Tell us more about the Nitrous Oxide (NO2), how can one conduct treatments with this?
NO2 is a harmless gas that patients are sometimes required to inhale during treatments. It is also known as laughing gas and it reduces mild pains that patients experience during dental treatments. Not only mild pains, but it can also be used as a pain reducer for those in labor or during delivery. People going through painful treatments like bone marrow transplant can also experience less pain once they are administered NO2. Its equipment is easy to use and safe. NO2 is mandatory at international dental clinics and medical institutions, but sadly doctors here are not aware of its use. I’m the only one using this in Nepal right now.

Any suggestion you would like to give as a pediatric dentist?

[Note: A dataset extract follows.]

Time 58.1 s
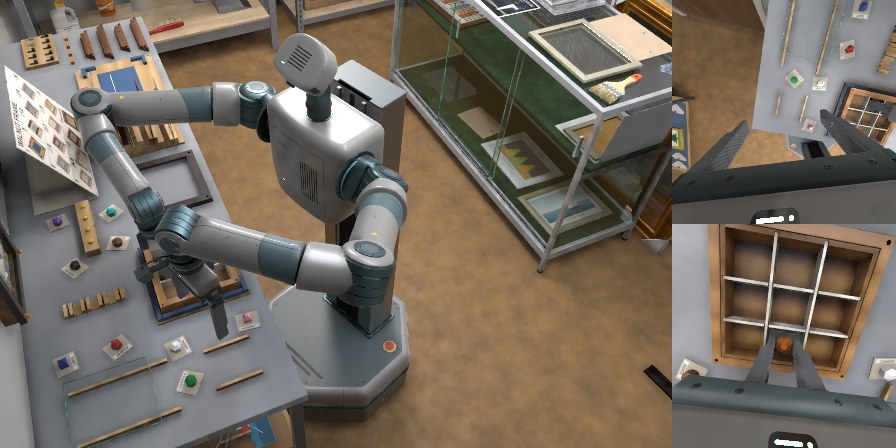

First of all, I suggest every hospital and clinic to use NO2 in all medical practices. Then, I suggest expecting mothers to visit pediatric dentist for prenatal counseling preferably in the beginning of second trimester. Mother’s oral problems may affect the baby too. It will help you avoid any potential problem related to oral cavity and reduce its effect on overall health of the newborn. Also, a child’s first visit to the dentist should be as soon as the first tooth appears, which is around six to seven months of age. Prevention is better than taking the burden of the disease.